La désinformation sur la crise écologique semble largement se propager sur les réseaux sociaux…
Il y a une frange extrême qui se caractérise souvent par des positions de plus en plus radicales à l’encontre des connaissances obtenues par la science, et cette frange apparaît effectivement très active sur les réseaux sociaux. Ce qui caractérise ces comportements malheureusement bien connus, c’est un refus manifeste du savoir. C’est quelque chose qui marque la construction des identités idéologiques et politiques, notamment à l’extrême droite.
Toutefois cette forme de rejet n’est pas la seule. Deux exemples me viennent à l’esprit pour illustrer ce point. Vous connaissez certainement des médecins fumeurs. Or les médecins sont les plus informés sur les conséquences de la cigarette, ils ont tous les traitements sous la main pour éviter de fumer mais malgré cela, certains – même minoritaires – fument malgré tout. On n’est plus dans la négation comme chez les climatosceptiques, c’est autre chose. Cette situation, on la retrouve également dans l’agriculture, lorsque les recherches sur l’insecticide DDT ont très tôt mis en lumière la résistance des insectes à ces produits. Dans cette communauté on a su, mais on n’a rien fait non plus.
Il faut arrêter que croire que l’éducation ou la diffusion des connaissances peut suffire à changer la donne en matière d’environnement. Ça y contribue mais ça ne suffit pas. L’enjeu est sans doute ailleurs.

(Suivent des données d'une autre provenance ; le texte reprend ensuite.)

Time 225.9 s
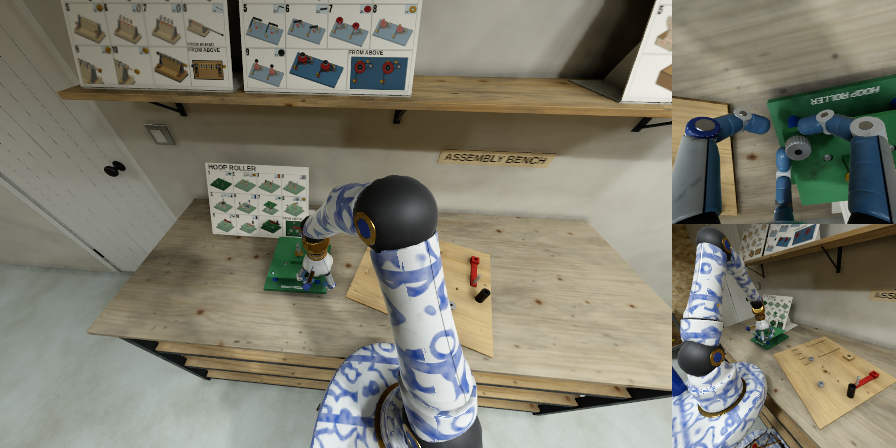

L’écologie doit-elle être un combat ?
Oui mais cela dépend avec quelles valeurs et pour faire quoi. Combattre c’est bien, mais il faut savoir dans quel sens. Dans mon livre « Les combats pour la Nature » je parle justement des différences de points de vue idéologiques derrière l’importance du lien à la nature et la sauvegarde de la nature. L’extrême droite par exemple a toujours été extrêmement soucieuse du respect de la nature d’où elle tire son idéologie raciste, puisque le racisme repose sur une certaine lecture de la nature et du respect de son « ordre » établit. On le voit bien, se battre pour la nature ne remplace pas un projet politique global. Les questions sociales doivent y être étroitement associées, l’exemple des gilets jaunes nous l’a bien démontré.
En définitive veut-on se battre pour une forme de progrès social ou au contraire dans une philosophie conservatrice voire réactionnaire.
En France, l’écologie politique peine à rassembler, quand elle ne divise pas carrément.
Les problèmes d’environnement sont toujours des problèmes d’opposition entre des groupes antagonistes. Chasse, pesticides, retour du loup… il y a toujours des groupes avec des opinions divergentes. Le défaut qu’on a en France, certainement plus qu’ailleurs, est de ne pas être capables de réunir des gens différents dans une pièce et de produire un consensus. On a néanmoins un contre-exemple récent que je trouve génial : la Convention citoyenne pour le climat. Dans le cadre de ces travaux des gens extrêmement hétéroclites ont su produire des préconisations riches et ambitieuses. On a pu voir dans cet exercice l’intérêt de la démocratie lorsqu’elle n’est pas altérée par des lobbies et des intérêts égoïstes. Sur ce point les allemands arrivent mieux que nous à trouver cet esprit de consensus, même s’ils rencontrent eux aussi des tensions.
Dans le contexte de crise climatique que nous connaissons, on ne doit plus parler simplement d’écologie mais de politique globale et aussi, ce qui est nouveau, nous devons penser à l’échelle planétaire. C’est un immense chantier qui n’a jamais été abordé. Parler de localisme c’est bien, mais n’oublions pas qu’une grande partie des solutions aux problèmes locaux se situent au niveau global. L’un ne va pas sans l’autre.